Всеобщее внимание и волнение, вызванное нравоучением Толстого, Страхов объясняет рядом общественных проблем: безрелигиозностью образованного общества, отходом просвещенной публики от Церкви, неумением Церкви вести проповедь в этой части общества.
Страхов, в сущности, попытался доказать, что ничего нового толстовская проповедь не дала: просто свежо и ясно в его творчестве были выявлены все старые основания «древней нравственности», христианских наставлений.
6
Но поскольку уже не раз мной было подчеркнуто, что Н.Н.Страхов, в отличие от других мыслителей, не противопоставлял Толстого самому себе, нам необходимо сказать и о том, что думал мыслитель о произведениях Л.Н.Толстого.
Сочинениям Льва Николаевича Толстого Страхов уделил внимание пристальное: две его статьи подробно говорят с читателем и об эволюции дарования писателя, и о подлинном величие, которого достиг он в гениальном романе «Война и мир». «Настоящее дело» литературы — «оно во все времена устремлено на раскрытие, как говорится, тайн души человеческой. Так было и в наше последнее время. Внутренний вопрос души, уяснение себе идеала душевной красоты — вот куда были обращены помыслы наших творческих умов» (8, 233). Среди вечных русских критериев он назовет совершенную правдивость, правду и простоту. Для него эти критерии не просто эстетические, в них все время присутствует отблеск подлинника — жизни: «Народ знает, зачем он живет и как ему следует жить» (8, 241).

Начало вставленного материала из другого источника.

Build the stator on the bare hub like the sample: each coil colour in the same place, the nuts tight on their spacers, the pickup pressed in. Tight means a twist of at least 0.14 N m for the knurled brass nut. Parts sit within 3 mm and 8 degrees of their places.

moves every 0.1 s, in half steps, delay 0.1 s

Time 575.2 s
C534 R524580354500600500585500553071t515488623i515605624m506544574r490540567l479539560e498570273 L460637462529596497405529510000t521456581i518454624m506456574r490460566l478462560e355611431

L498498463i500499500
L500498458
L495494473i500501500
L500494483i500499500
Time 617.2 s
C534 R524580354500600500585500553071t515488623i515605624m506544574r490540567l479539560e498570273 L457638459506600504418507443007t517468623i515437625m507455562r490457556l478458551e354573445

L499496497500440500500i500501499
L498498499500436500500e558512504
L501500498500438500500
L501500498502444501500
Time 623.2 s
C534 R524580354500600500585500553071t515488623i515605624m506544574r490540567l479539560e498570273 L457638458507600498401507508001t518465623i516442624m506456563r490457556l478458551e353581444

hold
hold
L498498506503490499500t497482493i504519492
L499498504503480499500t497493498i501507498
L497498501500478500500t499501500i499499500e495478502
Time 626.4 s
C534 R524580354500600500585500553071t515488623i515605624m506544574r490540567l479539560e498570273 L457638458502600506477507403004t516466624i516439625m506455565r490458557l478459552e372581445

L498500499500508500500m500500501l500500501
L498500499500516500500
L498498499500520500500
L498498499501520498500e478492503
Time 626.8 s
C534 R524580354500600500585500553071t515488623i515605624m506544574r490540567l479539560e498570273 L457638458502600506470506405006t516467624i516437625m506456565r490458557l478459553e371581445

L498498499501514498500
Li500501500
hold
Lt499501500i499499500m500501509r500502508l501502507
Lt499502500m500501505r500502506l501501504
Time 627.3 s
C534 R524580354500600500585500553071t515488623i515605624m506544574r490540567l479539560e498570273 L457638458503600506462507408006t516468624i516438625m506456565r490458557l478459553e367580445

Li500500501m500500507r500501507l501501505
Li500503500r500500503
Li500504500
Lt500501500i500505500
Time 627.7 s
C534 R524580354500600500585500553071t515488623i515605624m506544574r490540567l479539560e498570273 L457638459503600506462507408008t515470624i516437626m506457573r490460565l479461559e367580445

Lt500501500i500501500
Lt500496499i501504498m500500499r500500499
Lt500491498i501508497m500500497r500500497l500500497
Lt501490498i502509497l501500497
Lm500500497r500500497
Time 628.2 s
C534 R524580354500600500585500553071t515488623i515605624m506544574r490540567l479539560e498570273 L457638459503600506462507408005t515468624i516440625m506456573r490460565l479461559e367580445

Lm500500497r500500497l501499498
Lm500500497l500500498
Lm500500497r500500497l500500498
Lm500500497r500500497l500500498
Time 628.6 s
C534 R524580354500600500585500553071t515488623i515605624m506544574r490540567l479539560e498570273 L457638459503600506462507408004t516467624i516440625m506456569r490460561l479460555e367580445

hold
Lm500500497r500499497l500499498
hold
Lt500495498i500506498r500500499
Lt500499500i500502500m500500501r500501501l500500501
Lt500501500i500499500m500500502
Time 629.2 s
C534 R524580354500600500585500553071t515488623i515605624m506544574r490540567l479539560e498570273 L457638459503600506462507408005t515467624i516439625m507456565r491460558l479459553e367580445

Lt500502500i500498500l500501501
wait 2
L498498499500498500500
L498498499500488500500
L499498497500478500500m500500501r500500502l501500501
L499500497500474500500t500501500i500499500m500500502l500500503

Страхов постепенно выстраивает лествицу творческого возрастания Толстого: сначала он говорит о тех героях, что не «стали в ряды очень и очень многих», — героях, порвавших со своей средой, вследствие чего чувствующих томительную пустоту, стремящихся к преображению себя, пребывающих в дерзновенном порыве к идеалу. Но сам порыв и заключал в себе разлад жизни. «Это не худшие наши люди, а скорее лучшие. Это исключения из нашей жизни, но исключения, порожденные самою нашею жизнью, ее пустотою и бессодержательностью. В них проснулась не умирающая душа человеческая, они почувствовали в себе порыв к идеалу, услышали его зовущий голос. Он пошли за ним и попали в тот тяжелый разлад с самим собою и с окружающими людьми, который составляет главную тему гр. Толстого» (8, 251). Таковы Иртеньевы, Оленины, князья Нехлюдовы, — говорит Страхов о них во множественном числе как бы переводя в реальность этих героев, подчеркивая их типическую распространенность. Но, вместе с тем, не только зло, злобность и злые истины писатель обнаруживает в реальности (что, подчеркнем, было своеобразной литературной модой), он говорит и о другом: «Они больны, эти люди, одною болезнью — пустотою и мертвенностью души. Но у них в душе несомненно таится благородная искра, которая стремится вспыхнуть пламенем и только почему-то не находит пищи для своего огня. Если бы эта искра вспыхнула, она озарила бы прекрасную душевную жизнь; стремление к этой жизни составляет мучение этих душ» (8, 259). Но, собственно, для самого Страхова всегда был более интересен другой вопрос: несмотря ни на что живые начала души есть и могут обнаружить себя. Какие эти начала? Пусть душу давит бремя недуга, но она способна выбиваться из под гнета, и, выбившись, являть свой нравственный и эстетический склад. Каков он в русской душе?